Nos anos 60-70, numa pequena vila como Torres Vedras, em que os ritmos dos dias eram marcados pela regularidade dos acontecimentos anuais (como a passagem do ano numa colectividade local (Operário, Grémio ou Tuna, conforme o estrato social de cada um), o Carnaval, a Procissão do Senhor dos Passos, o Festival da Canção na RTP, as fogueiras de Stº António nos vários bairros da vila, a Feira de S.Pedro, as Férias de Verão em Santa Cruz, o Natal… ), a passagem dos “bólides” do Rally TAP pelas ruas da vila era aguardado com excitação e expectativa .
Nas noites do Rally TAP, enchiam-se as duas principais artérias da vila, a Av. 5 de Outubro e a Rua Santos Bernardes.
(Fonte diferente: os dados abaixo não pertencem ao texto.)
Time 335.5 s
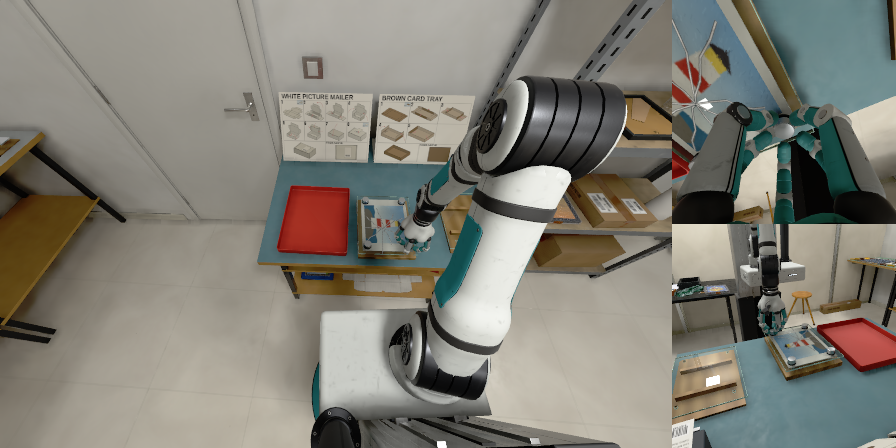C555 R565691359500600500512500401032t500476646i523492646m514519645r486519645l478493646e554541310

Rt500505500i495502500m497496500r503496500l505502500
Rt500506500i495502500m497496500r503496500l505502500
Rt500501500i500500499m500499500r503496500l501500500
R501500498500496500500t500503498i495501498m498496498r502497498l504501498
O local mais “espectacular” era a curva de ligação entre aquelas duas artérias, frente ao Café Império, onde eram frequentes as derrapagens.
Quem quisesse um bom lugar tinha de se posicionar algumas horas antes da passagem prevista. Depois era esperar. A multidão começava a agitar-se quando se começavam a ouvir ao longe os roncos dos potentes motores, acabados de sair de Montejunto.
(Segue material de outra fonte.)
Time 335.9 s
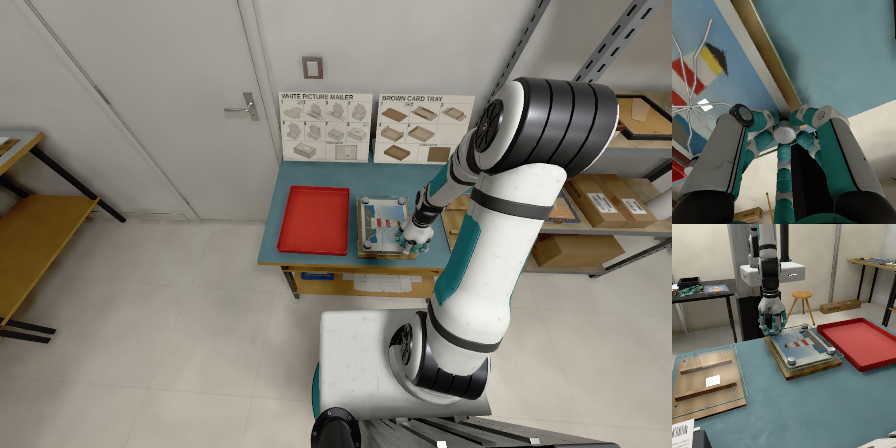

Era o tempo dos Lancia Fulvia, dos Morris Mini Cooper, dos Alpine Renault, dos Fiat 124 Abarth ou dos primeiros Datsuns e Toyotas.
Todos procuravam ver um Tony Fall, um Jean –Pierre Nicolas, um Bjorn Waldegaard, um Sandro Munari ou o português Francisco Romãozinho.
Havia mesmo quem procurasse entre as fabulosas máquinas que por cá passavam o carro do Michel Vaillant!
De facto o misticismo do rally tinha levado a que Jean Graton tivesse incluído numa aventura dessa personagem de Banda Desenhada o Rally TAP.
Com um pouco de sorte, um daqueles bólides parava para se abastecer numa das bombas de gasolina existentes dentro da vila, uma no final da Avenida, frente ao “Napoleão”, onde hoje fica o stand da Fiat, a outra a meio da Santos Bernardes, no local da Caixa de Crédito Agrícola, e então era a corrida para rodear o carro e conhecer os pilotos, muitas vezes estrangeiros, uma possibilidade de se contactar com um outro mundo no Portugal fechado de então, e pedir autógrafos àqueles verdadeiros deuses da miudagem.
A passagem por Torres Vedras não era uma classificativa, apenas um local de passagem entre as míticas classificativas de Montejunto e as do Gradil ou Sintra.
Mas a velocidade era vertiginosa, para os hábitos dos poucos automóveis que, em dias normais, atravessavam as pacatas ruas da vila. Existia então o chamado circuito de manutenção com controle do horário de passagem entre dois troços, e os pilotos tinham de se manter velozes para não chegarem atrasados a esse controle.
Depois o Rally, que passou a ser “de Portugal”, deixou de passar por Torres Vedras. Com um pouco de sorte podíamos ir vê-lo em Montejunto ou ao Gradil. Ainda consegui assistir a uma classificativa em Sintra, um ano antes dos trágicos acontecimentos que acabaram com essa mítica prova.
Hoje o Rally de Portugal é cada vez mais um Rally regional, longe desses tempos “heróicos”.